The criteria are different for each category of the normative features:

  1. Features in category 1 share the testing methodology, exit criteria, as well as the tests and implementation results, with the criteria of EPUB 3.3 Reading Systems. This includes the mechanism whereby the tests are referenced from the editors’ draft via pull-down menus.

  2. Testing the features in categories 2 and 3 concentrates on whether these restrictions are feasible in practice, i.e., whether they are enforceable when checking validity.

    The latest version of EPUBCheck, namely EPUBCheck 5, validates EPUB 3.3. Earlier versions of EPUBCheck are extensively used throughout the industry for several years now, and act as “gatekeepers” in the publication workflow for the major EPUB platforms; it is to be expected that all these platforms will upgrade their workflow for EPUB 3.3.

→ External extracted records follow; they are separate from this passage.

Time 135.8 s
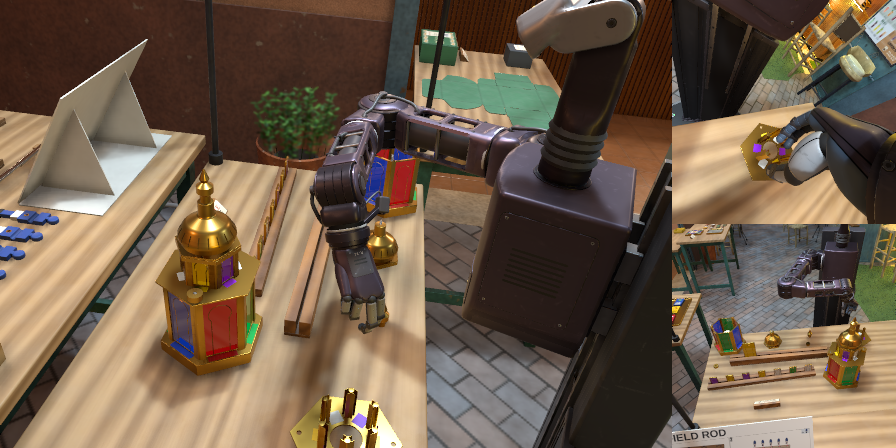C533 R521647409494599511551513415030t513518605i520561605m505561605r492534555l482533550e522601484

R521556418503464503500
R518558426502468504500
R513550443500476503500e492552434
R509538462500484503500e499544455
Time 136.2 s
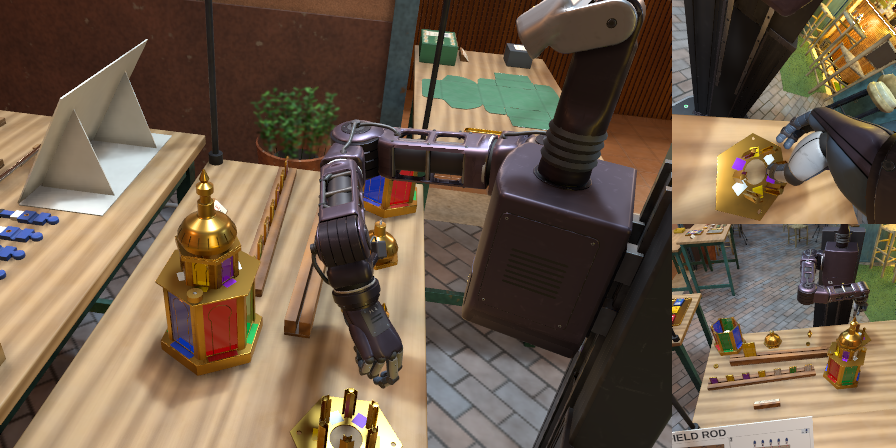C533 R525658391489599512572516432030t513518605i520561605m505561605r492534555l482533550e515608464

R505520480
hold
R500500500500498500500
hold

    EPUBCheck has its own test suite; the exit criteria for testing categories 2 and 3 features is therefore formulated by requiring that each relevant must statement in EPUB 3.3 is covered by at least one EPUBCheck test.

    The results of testing is shown in a separate document, providing a short description, and reference, for each relevant EPUBCheck test. The test descriptions are grouped using the structure of EPUB 3.3, and these groups are referenced, via pull-down menus, from the section headers of the editors’ draft of the specification.

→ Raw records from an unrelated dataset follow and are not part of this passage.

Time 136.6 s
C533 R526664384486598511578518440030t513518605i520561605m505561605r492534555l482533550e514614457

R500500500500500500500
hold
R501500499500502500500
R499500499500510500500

  3. Testing the features in category 4 concentrates on vocabulary term usage, i.e., whether real-world publishers use those terms. Each term must have at least two independent publishers using those terms in production.

    The results of testing are available in the separate EPUB 3.3 Metadata Usage Report.

EPUB Accessibility 1.1

The goals of the EPUB Accessibility 1.1 document is to define accessibility conformance of EPUB publications beyond the accessibility requirements defined by WCAG for publication resources. The normative features of this specification can be divided, roughly, into the following categories:

  1. Additional structural constraints on a publication; examples include the requirement on page lists or reading order. Through those constraints the document defines accessibility conformance requirements on top of the conformance levels defined by WCAG.

  2. Vocabulary items which serve as metadata for reporting; for example, conformance levels, or disclosing the accessibility features related to this publication.

Exit criteria

  1. Testing the features in category 1 tests whether these restrictions are feasible and used in practice. This is achieved by the requirement that at least 5 publishers will produce at least 1 EPUB publication each that conform to EPUB Accessibility 1.1 - WCAG 2.0 Level AA.

    Note that these conformance levels rely on each publication resource to conform to WCAG 2.0 AA, when applicable; there are only a few EPUB specific features like page numbering. At least two independent publishers should be fulfilling that conformance level.

    The separate EPUB Accessibility 1.1 Usage Report shows the conformance table.

  2. Testing the features in category 2 concentrates on vocabulary term usage, i.e., that real-world publishers use those terms. Each term must have at least two independent publishers using those terms in production.

    The separate EPUB Accessibility 1.1 Metadata Usage Report shows the implementation table.